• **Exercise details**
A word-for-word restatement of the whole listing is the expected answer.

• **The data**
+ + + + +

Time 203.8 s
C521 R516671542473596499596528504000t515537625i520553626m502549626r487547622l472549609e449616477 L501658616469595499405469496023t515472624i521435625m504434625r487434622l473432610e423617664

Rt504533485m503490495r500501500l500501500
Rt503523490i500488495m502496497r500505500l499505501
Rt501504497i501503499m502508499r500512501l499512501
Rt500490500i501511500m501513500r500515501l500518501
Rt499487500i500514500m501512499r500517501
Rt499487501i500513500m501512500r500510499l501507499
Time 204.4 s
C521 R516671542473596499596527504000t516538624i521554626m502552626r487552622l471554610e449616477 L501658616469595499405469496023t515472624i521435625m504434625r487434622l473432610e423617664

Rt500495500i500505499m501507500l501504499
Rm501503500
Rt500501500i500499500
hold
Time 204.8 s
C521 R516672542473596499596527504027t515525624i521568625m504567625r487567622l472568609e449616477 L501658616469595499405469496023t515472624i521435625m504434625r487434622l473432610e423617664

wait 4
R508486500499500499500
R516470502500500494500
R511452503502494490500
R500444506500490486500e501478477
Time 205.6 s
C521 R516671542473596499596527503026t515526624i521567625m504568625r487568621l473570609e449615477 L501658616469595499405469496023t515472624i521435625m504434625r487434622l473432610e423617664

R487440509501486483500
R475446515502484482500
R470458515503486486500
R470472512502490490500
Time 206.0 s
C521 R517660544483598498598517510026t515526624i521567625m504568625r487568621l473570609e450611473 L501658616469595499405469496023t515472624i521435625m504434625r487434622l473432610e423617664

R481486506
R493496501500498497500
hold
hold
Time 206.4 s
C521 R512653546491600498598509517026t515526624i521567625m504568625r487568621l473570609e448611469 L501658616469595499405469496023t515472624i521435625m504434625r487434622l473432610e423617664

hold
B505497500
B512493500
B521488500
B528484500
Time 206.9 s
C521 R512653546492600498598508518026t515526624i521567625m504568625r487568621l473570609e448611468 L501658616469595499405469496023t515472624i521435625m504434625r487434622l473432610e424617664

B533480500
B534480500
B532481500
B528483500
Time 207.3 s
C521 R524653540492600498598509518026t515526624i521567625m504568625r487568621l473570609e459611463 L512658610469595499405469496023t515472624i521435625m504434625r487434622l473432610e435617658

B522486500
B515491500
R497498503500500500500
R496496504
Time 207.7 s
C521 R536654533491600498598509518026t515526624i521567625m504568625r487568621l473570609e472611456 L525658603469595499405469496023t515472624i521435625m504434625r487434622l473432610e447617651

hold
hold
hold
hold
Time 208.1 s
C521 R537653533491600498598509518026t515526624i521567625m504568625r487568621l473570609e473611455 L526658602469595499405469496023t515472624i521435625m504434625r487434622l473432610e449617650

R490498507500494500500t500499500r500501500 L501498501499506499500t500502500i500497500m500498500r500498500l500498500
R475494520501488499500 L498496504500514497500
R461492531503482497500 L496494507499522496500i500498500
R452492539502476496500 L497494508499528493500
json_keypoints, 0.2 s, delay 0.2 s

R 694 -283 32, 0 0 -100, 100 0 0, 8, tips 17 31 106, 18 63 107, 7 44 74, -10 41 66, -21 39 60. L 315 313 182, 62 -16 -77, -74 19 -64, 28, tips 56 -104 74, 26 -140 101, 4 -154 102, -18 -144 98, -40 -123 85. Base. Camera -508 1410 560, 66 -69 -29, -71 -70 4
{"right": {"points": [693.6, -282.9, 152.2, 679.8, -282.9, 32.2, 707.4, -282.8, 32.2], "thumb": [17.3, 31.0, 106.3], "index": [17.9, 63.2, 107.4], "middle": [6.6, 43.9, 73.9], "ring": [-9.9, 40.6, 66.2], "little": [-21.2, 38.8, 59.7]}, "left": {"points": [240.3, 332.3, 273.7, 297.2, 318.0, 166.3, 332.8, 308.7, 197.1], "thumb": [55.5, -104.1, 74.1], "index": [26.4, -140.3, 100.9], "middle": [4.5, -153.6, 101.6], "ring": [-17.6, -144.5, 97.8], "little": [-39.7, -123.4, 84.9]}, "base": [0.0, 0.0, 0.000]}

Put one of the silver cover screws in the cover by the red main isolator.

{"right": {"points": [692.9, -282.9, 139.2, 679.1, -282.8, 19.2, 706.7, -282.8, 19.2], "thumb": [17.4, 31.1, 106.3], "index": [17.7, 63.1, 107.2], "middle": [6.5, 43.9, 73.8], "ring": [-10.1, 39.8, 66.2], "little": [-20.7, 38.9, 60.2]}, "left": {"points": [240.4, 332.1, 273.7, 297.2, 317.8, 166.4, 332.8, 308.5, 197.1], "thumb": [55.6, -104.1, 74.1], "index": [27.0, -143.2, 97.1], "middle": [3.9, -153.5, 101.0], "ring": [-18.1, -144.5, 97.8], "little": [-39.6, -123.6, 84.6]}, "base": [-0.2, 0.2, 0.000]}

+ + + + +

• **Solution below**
Time 203.8 s
C521 R516671542473596499596528504000t515537625i520553626m502549626r487547622l472549609e449616477 L501658616469595499405469496023t515472624i521435625m504434625r487434622l473432610e423617664

Rt504533485m503490495r500501500l500501500
Rt503523490i500488495m502496497r500505500l499505501
Rt501504497i501503499m502508499r500512501l499512501
Rt500490500i501511500m501513500r500515501l500518501
Rt499487500i500514500m501512499r500517501
Rt499487501i500513500m501512500r500510499l501507499
Time 204.4 s
C521 R516671542473596499596527504000t516538624i521554626m502552626r487552622l471554610e449616477 L501658616469595499405469496023t515472624i521435625m504434625r487434622l473432610e423617664

Rt500495500i500505499m501507500l501504499
Rm501503500
Rt500501500i500499500
hold
Time 204.8 s
C521 R516672542473596499596527504027t515525624i521568625m504567625r487567622l472568609e449616477 L501658616469595499405469496023t515472624i521435625m504434625r487434622l473432610e423617664

wait 4
R508486500499500499500
R516470502500500494500
R511452503502494490500
R500444506500490486500e501478477
Time 205.6 s
C521 R516671542473596499596527503026t515526624i521567625m504568625r487568621l473570609e449615477 L501658616469595499405469496023t515472624i521435625m504434625r487434622l473432610e423617664

R487440509501486483500
R475446515502484482500
R470458515503486486500
R470472512502490490500
Time 206.0 s
C521 R517660544483598498598517510026t515526624i521567625m504568625r487568621l473570609e450611473 L501658616469595499405469496023t515472624i521435625m504434625r487434622l473432610e423617664

R481486506
R493496501500498497500
hold
hold
Time 206.4 s
C521 R512653546491600498598509517026t515526624i521567625m504568625r487568621l473570609e448611469 L501658616469595499405469496023t515472624i521435625m504434625r487434622l473432610e423617664

hold
B505497500
B512493500
B521488500
B528484500
Time 206.9 s
C521 R512653546492600498598508518026t515526624i521567625m504568625r487568621l473570609e448611468 L501658616469595499405469496023t515472624i521435625m504434625r487434622l473432610e424617664

B533480500
B534480500
B532481500
B528483500
Time 207.3 s
C521 R524653540492600498598509518026t515526624i521567625m504568625r487568621l473570609e459611463 L512658610469595499405469496023t515472624i521435625m504434625r487434622l473432610e435617658

B522486500
B515491500
R497498503500500500500
R496496504
Time 207.7 s
C521 R536654533491600498598509518026t515526624i521567625m504568625r487568621l473570609e472611456 L525658603469595499405469496023t515472624i521435625m504434625r487434622l473432610e447617651

hold
hold
hold
hold
Time 208.1 s
C521 R537653533491600498598509518026t515526624i521567625m504568625r487568621l473570609e473611455 L526658602469595499405469496023t515472624i521435625m504434625r487434622l473432610e449617650

R490498507500494500500t500499500r500501500 L501498501499506499500t500502500i500497500m500498500r500498500l500498500
R475494520501488499500 L498496504500514497500
R461492531503482497500 L496494507499522496500i500498500
R452492539502476496500 L497494508499528493500
json_keypoints, 0.2 s, delay 0.2 s

R 694 -283 32, 0 0 -100, 100 0 0, 8, tips 17 31 106, 18 63 107, 7 44 74, -10 41 66, -21 39 60. L 315 313 182, 62 -16 -77, -74 19 -64, 28, tips 56 -104 74, 26 -140 101, 4 -154 102, -18 -144 98, -40 -123 85. Base. Camera -508 1410 560, 66 -69 -29, -71 -70 4
{"right": {"points": [693.6, -282.9, 152.2, 679.8, -282.9, 32.2, 707.4, -282.8, 32.2], "thumb": [17.3, 31.0, 106.3], "index": [17.9, 63.2, 107.4], "middle": [6.6, 43.9, 73.9], "ring": [-9.9, 40.6, 66.2], "little": [-21.2, 38.8, 59.7]}, "left": {"points": [240.3, 332.3, 273.7, 297.2, 318.0, 166.3, 332.8, 308.7, 197.1], "thumb": [55.5, -104.1, 74.1], "index": [26.4, -140.3, 100.9], "middle": [4.5, -153.6, 101.6], "ring": [-17.6, -144.5, 97.8], "little": [-39.7, -123.4, 84.9]}, "base": [0.0, 0.0, 0.000]}

Put one of the silver cover screws in the cover by the red main isolator.

{"right": {"points": [692.9, -282.9, 139.2, 679.1, -282.8, 19.2, 706.7, -282.8, 19.2], "thumb": [17.4, 31.1, 106.3], "index": [17.7, 63.1, 107.2], "middle": [6.5, 43.9, 73.8], "ring": [-10.1, 39.8, 66.2], "little": [-20.7, 38.9, 60.2]}, "left": {"points": [240.4, 332.1, 273.7, 297.2, 317.8, 166.4, 332.8, 308.5, 197.1], "thumb": [55.6, -104.1, 74.1], "index": [27.0, -143.2, 97.1], "middle": [3.9, -153.5, 101.0], "ring": [-18.1, -144.5, 97.8], "little": [-39.6, -123.6, 84.6]}, "base": [-0.2, 0.2, 0.000]}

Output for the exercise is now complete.